The massive scale of the black economy is feasible
only if laws are systematically violated. We have got used to violating every
single law - traffic lights, industrial regulation, environmental protection or
forest acts. The black economy is the joint product of the public and the
private sectors, involving a `Triad’ consisting of the businessmen, politicians
and the executive (the bureaucrats the police and the judiciary). Criminals
have entered the Triad as either the businessman or the politician, resulting
in growing criminalization in society. Legislatures are increasingly being
filled by people with criminal cases against them. Our legislators now flaunt
their ill gotten wealth with designer clothes, fancy cars, expensive watches
and so on. They seem to compete to outdo each other. There are exceptions but
these are getting difficult to find because party tickets are not going to the
honest but to those who can manipulate – the fixers are all over the corridors
of power and no party is an exception.
The policy makers who should control the black
economy are not interested since they and their parties are its beneficiaries.
Those in power who are personally financially honest have to look the other way
to survive. Their honesty is only relative and in a systemic sense they too are
dishonest. For a time, they lend credibility to a dishonest system.
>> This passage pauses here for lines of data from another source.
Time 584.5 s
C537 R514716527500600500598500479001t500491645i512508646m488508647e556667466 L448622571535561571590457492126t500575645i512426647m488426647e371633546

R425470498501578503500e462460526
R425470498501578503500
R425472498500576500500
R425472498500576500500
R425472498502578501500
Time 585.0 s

However,
this does not last and the public becomes disenchanted and cynical over time.
Their appeal to cleanse the system falls on deaf ears and people who are
suffering stop responding to their calls believing them to be insincere.
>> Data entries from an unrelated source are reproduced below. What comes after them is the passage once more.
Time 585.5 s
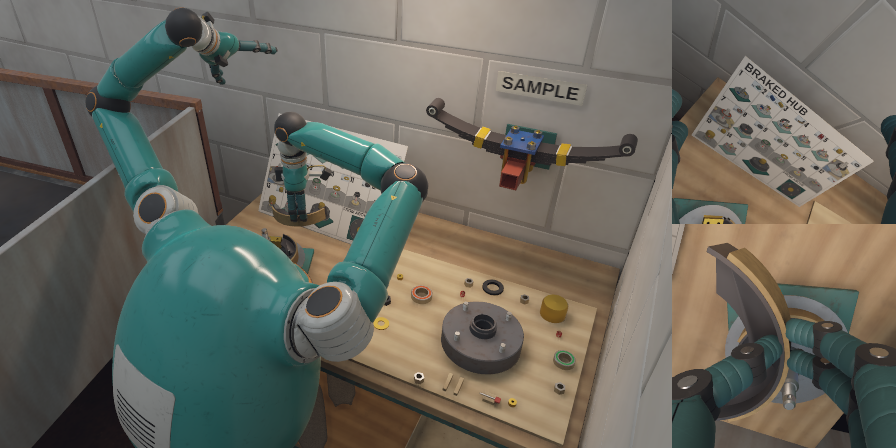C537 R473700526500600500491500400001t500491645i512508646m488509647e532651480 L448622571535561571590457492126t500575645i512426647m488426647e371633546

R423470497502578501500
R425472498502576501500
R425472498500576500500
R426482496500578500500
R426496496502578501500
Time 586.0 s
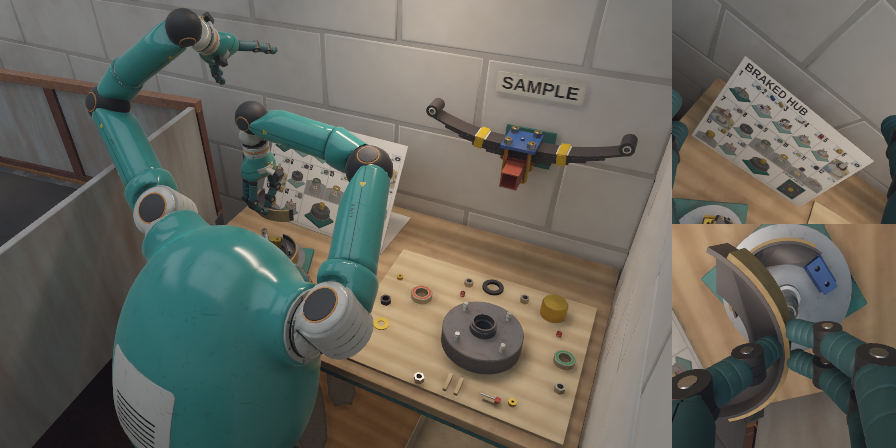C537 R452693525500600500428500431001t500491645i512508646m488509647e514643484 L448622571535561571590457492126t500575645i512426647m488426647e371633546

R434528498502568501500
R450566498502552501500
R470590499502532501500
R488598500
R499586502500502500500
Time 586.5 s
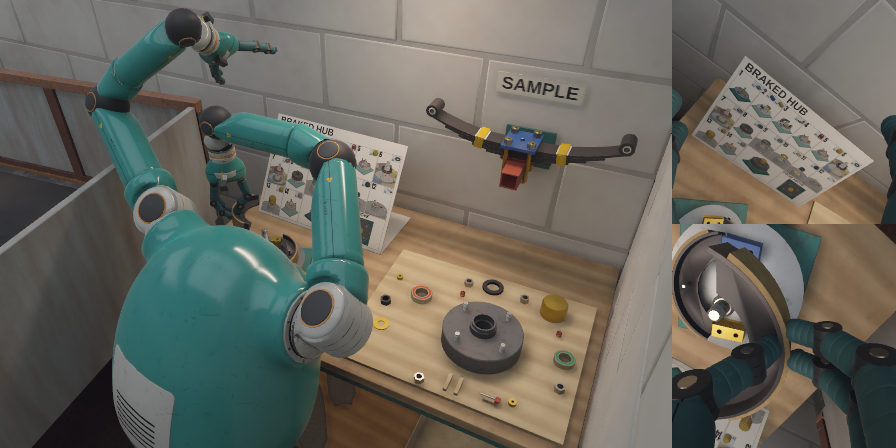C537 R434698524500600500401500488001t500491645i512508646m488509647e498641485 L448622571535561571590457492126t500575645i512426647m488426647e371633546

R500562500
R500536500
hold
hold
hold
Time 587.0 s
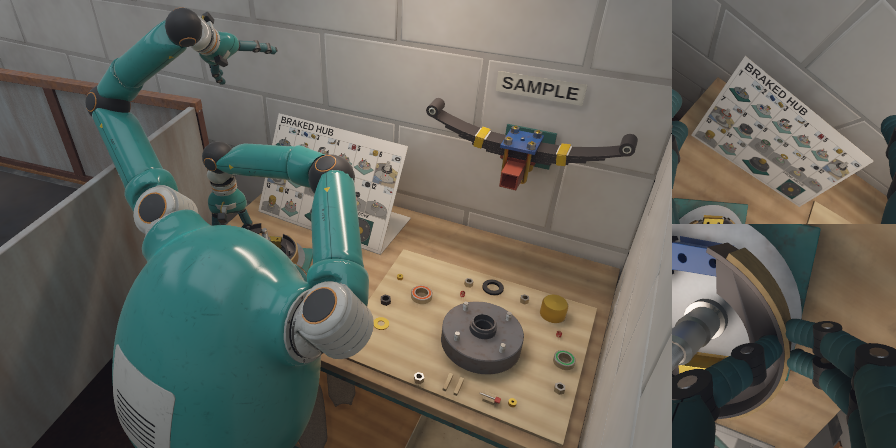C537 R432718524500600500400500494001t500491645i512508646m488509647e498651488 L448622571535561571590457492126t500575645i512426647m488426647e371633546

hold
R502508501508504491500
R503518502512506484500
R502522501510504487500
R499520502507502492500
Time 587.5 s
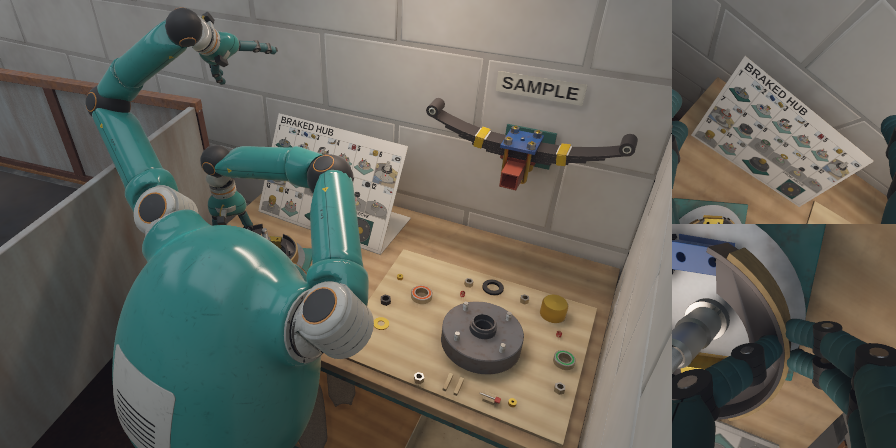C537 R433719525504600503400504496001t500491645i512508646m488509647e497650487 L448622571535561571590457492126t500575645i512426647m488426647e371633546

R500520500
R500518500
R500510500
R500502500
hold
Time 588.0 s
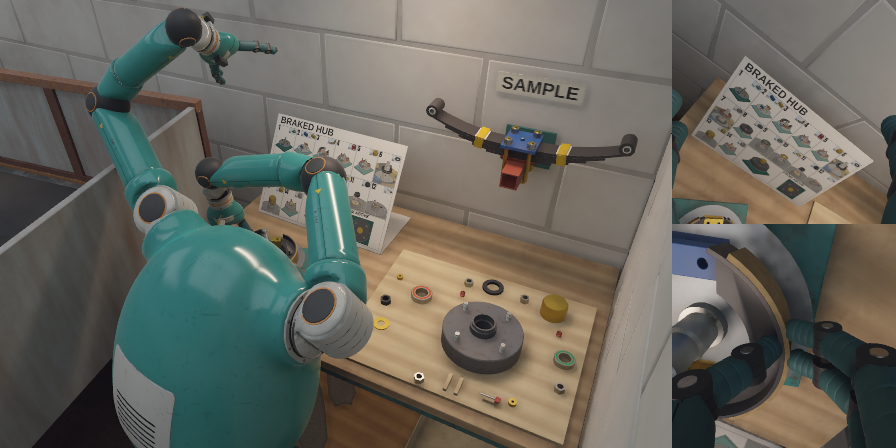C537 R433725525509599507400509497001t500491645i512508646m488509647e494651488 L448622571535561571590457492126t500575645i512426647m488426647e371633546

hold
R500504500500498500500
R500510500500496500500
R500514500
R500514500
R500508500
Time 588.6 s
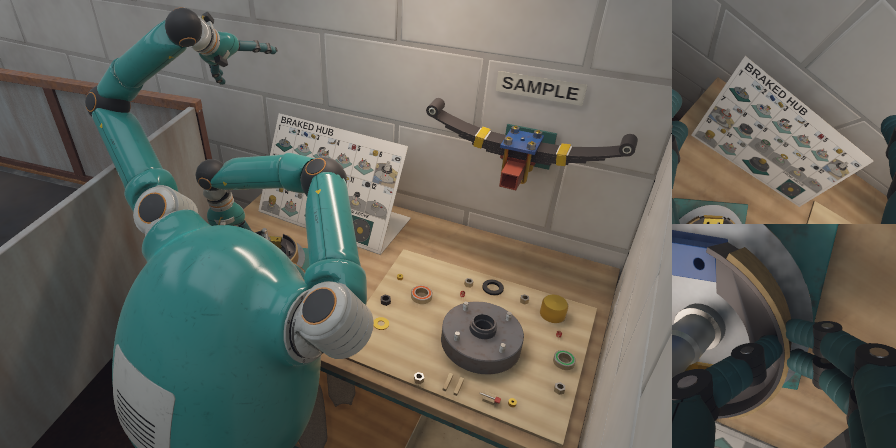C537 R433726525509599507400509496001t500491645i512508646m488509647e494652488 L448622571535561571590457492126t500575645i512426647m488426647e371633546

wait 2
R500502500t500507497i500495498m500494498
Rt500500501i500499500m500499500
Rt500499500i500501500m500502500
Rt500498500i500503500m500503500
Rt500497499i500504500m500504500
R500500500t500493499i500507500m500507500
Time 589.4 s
The German government bought a disc containing the
names of people holding illegal bank accounts in Liechtenstein in 2007. They offered
to share the disc for free with all the governments whose nationals’ names were
in the disc. The governments of US, UK , France immediately took the
data and started prosecution but the Indian government refused to accept it for
two years – perhaps to enable the corrupt to escape. The US government managed to force UBS,
the biggest Swiss bank to pay a fine of $750 million and reveal the names of
about 5000 individuals having accounts with it. The French government bought a
disc containing names of its nationals in another foreign bank and has
initiated prosecution.
In India ,
more than forty committees and commissions have gone into the different aspects
of the black economy and made thousands of recommendations. Hundreds of them
have been implemented over time but the black economy continues its march.
Controls like, FERA, MRTP, small scale reservations and licensing have been
diluted or eliminated. Direct Tax rates have been reduced drastically.
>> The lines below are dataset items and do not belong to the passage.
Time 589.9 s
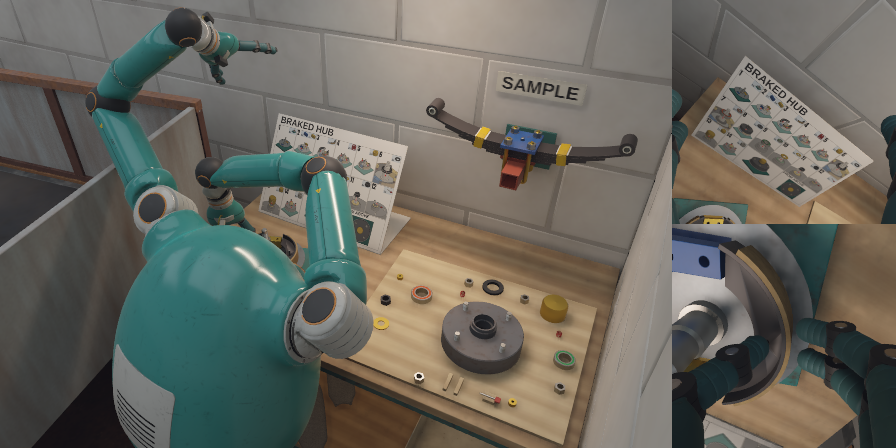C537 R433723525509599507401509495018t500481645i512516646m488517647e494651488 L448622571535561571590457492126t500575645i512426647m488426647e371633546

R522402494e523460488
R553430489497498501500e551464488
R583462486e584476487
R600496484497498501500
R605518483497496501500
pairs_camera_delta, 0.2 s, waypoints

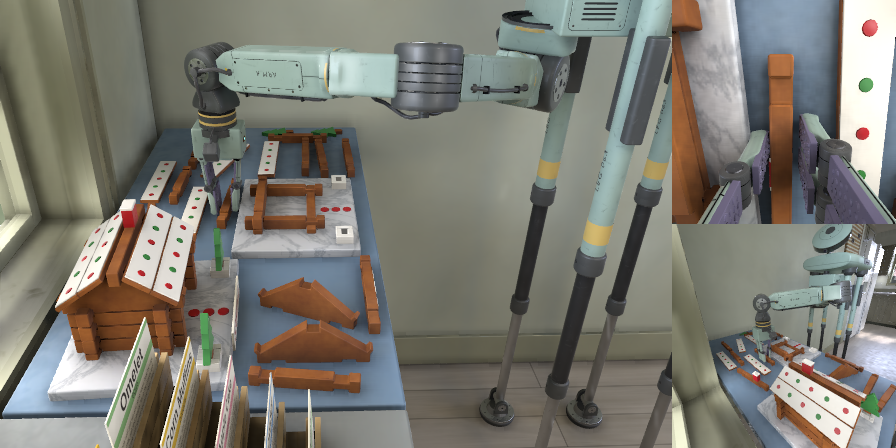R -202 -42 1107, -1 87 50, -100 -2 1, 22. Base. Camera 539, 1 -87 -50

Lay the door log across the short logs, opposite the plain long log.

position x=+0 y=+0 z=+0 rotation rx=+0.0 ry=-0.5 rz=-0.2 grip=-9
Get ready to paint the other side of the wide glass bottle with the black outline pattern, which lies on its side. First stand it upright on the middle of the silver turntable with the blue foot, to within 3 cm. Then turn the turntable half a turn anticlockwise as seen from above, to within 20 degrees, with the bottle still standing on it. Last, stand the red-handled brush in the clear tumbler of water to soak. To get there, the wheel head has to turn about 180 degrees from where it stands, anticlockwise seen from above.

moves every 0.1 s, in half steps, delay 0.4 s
Voluntary disclosure schemes tried repeatedly. But there is little dent on the
black economy. The reason is that the black economy involves illegality and
incomes from such activities cannot be declared however low the tax rates. It
takes several years to set up the systems to make black incomes and once they
are in place with the connivance of the Triad then there is little threat so
making the extra buck becomes easy and there is no reason to dismantle it. The
black economy becomes systematic and systemic and drives the nation towards
ungovernability and dents the idea of India . Colonialists like, Churchill
said India
cannot govern itself; our elite is bent on proving them correct.